After we'd sat him down on a bench in the toilets/shower room, my ex called an ambulance and the Sea Rescue team (a bit like the Aussie version of RNLI), and I ran back to the car and grabbed a huge blanket that was in the boot. We wrapped it around him and I sat there with my arms around this shivering man trying to keep him warm. Luckily my ex was a sailing instructor and a member of the sea rescue team, so he was trained in first aid. Rather than put him in a hot shower and make the possibility of hypothermia worse, I just sat there for what seemed like an age, with the blanket around him holding him and rubbing his skin waiting for the ambulance, my heart pounding.

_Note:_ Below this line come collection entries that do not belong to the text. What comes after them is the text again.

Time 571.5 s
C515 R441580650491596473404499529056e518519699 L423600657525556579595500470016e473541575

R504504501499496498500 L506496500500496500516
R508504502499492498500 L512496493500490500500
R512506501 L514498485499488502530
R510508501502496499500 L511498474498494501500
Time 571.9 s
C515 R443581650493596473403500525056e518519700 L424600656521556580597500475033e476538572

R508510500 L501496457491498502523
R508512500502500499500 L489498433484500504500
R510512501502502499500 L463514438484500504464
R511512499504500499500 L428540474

The ambulance finally arrived and the paramedics came in and checked him over, and asked us questions about how we'd found him. They took him to the ambulance and asked for our details. I was terrified my parents would find out so we just gave them my ex's details and refused to give them mine. The ambulance sped off to the hospital, and I went home soaking wet as if nothing had happened, my parents were out so I showered and changed and settled down on the sofa as if I'd been there all evening. 

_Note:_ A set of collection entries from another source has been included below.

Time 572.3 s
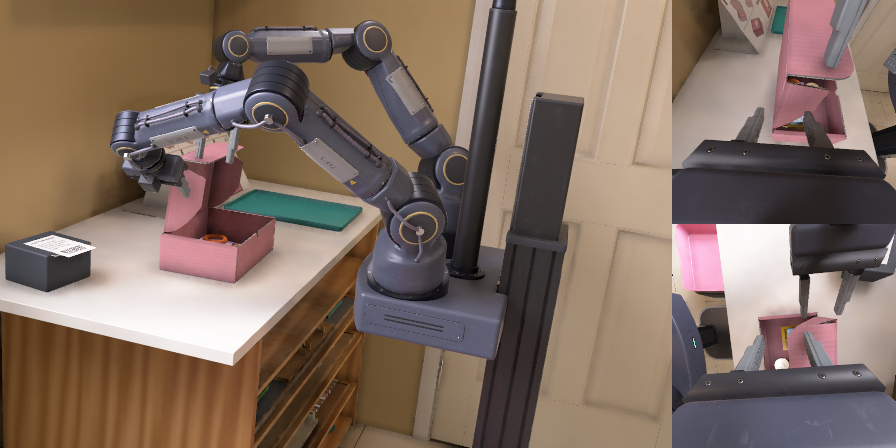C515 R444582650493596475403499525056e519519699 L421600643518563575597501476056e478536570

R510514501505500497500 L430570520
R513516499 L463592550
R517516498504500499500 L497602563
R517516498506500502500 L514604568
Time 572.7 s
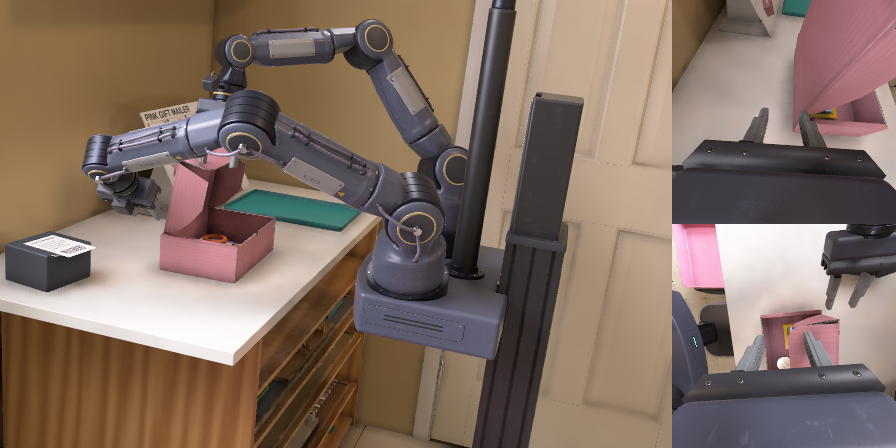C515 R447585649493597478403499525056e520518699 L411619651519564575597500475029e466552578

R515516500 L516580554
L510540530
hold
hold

Over the next couple of days it was all over the news, you can still see the articles on Perth Now, WA Today, and ABC News. I feigned shock when it was announced at sailing that my ex had saved this guys life as everyone congratulated him and he just looked at me and grinned. I do love a good secret. Eventually it all came out, and we always discussed how we wondered what the guy was doing now. A year or so later we discovered his children went to the same school as us, John XXIII College. Perth is such a small world!

Frank Okely with his Kayak. Photo from ABC News.
It's funny how things work out, and I always wonder what would have happened if we hadn't have been on the beach that afternoon. After all, the area was deserted and the nearest house where there would have been people was a 10 minute walk away, how he would have got there in his state I don't know. 

Frank Okely, if you ever read this, we're very happy you were ok!